From: Josh Steadmon <steadmon@google.com>
To: Derrick Stolee via GitGitGadget <gitgitgadget@gmail.com>
Cc: git@vger.kernel.org, peff@peff.net, jrnieder@google.com,
stolee@gmail.com, Derrick Stolee <dstolee@microsoft.com>
Subject: Re: [PATCH 02/15] run-job: implement commit-graph job
Date: Wed, 20 May 2020 12:08:20 -0700 [thread overview]
Message-ID: <20200520190820.GB163566@google.com> (raw)
In-Reply-To: <cd3facd1e03923204bd2259ff0635a5bbf68d700.1585946894.git.gitgitgadget@gmail.com>
Thanks for this series, and sorry for the delayed (and partial) review.

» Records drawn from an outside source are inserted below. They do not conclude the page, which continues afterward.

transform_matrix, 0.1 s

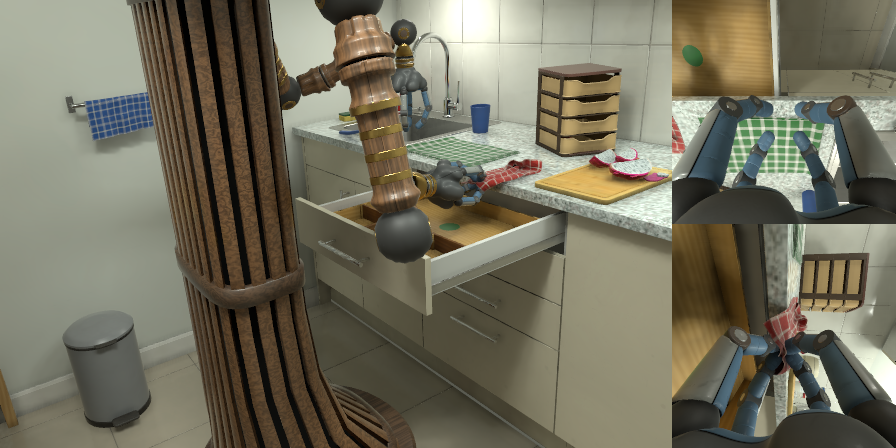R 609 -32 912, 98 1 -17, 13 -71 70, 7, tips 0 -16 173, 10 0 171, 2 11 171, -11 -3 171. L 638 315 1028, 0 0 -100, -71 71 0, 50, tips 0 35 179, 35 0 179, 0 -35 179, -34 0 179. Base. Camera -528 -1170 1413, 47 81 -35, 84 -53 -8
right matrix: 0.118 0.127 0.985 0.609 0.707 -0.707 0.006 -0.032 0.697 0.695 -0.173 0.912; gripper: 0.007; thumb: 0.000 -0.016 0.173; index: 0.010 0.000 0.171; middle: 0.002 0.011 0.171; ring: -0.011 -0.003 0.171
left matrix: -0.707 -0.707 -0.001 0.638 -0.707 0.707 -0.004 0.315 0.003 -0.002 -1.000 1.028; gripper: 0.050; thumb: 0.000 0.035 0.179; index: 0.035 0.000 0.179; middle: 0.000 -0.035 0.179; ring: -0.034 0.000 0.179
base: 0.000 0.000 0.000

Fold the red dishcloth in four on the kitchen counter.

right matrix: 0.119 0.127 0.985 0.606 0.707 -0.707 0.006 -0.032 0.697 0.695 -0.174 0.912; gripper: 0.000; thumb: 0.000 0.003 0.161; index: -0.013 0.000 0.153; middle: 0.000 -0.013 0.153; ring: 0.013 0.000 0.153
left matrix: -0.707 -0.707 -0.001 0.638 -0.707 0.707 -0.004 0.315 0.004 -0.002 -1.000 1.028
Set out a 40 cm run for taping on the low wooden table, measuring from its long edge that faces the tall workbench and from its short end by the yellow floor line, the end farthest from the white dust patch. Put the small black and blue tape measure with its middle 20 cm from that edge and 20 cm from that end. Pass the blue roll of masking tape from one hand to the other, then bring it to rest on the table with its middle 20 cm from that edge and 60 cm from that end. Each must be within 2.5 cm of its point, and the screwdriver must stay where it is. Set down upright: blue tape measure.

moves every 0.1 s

I hope comments here are still useful. I don't have any comments on the
larger design that other people haven't already made, but I do have a
few small questions and suggestions, inline below.

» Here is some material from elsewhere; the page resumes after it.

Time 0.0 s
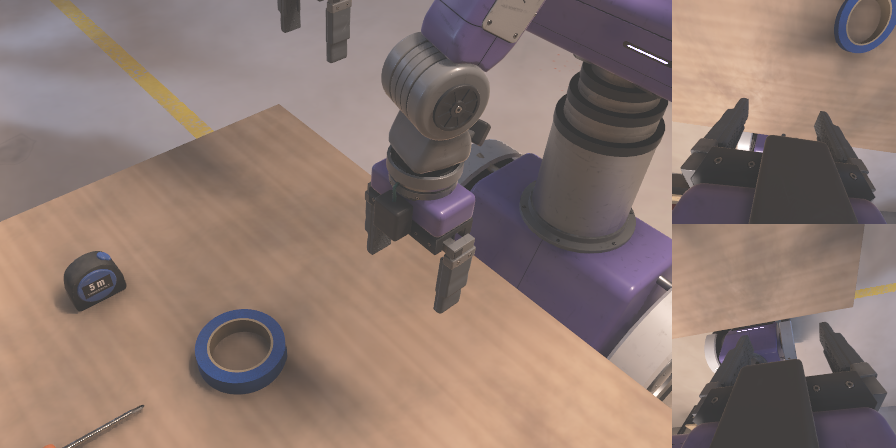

On 2020.04.03 20:48, Derrick Stolee via GitGitGadget wrote:
> From: Derrick Stolee <dstolee@microsoft.com>
>
> The first job to implement in the 'git run-job' command is the
> 'commit-graph' job. It is based on the sequence of events in the
> 'commit-graph' job in Scalar [1]. This sequence is as follows:
>
> 1. git commit-graph write --reachable --split
> 2. git commit-graph verify --shallow
> 3. If the verify succeeds, stop.
> 4. Delete the commit-graph-chain file.
> 5. git commit-graph write --reachable --split
>
> By writing an incremental commit-graph file using the "--split"
> option we minimize the disruption from this operation. The default
> behavior is to merge layers until the new "top" layer is less than
> half the size of the layer below. This provides quick writes "most"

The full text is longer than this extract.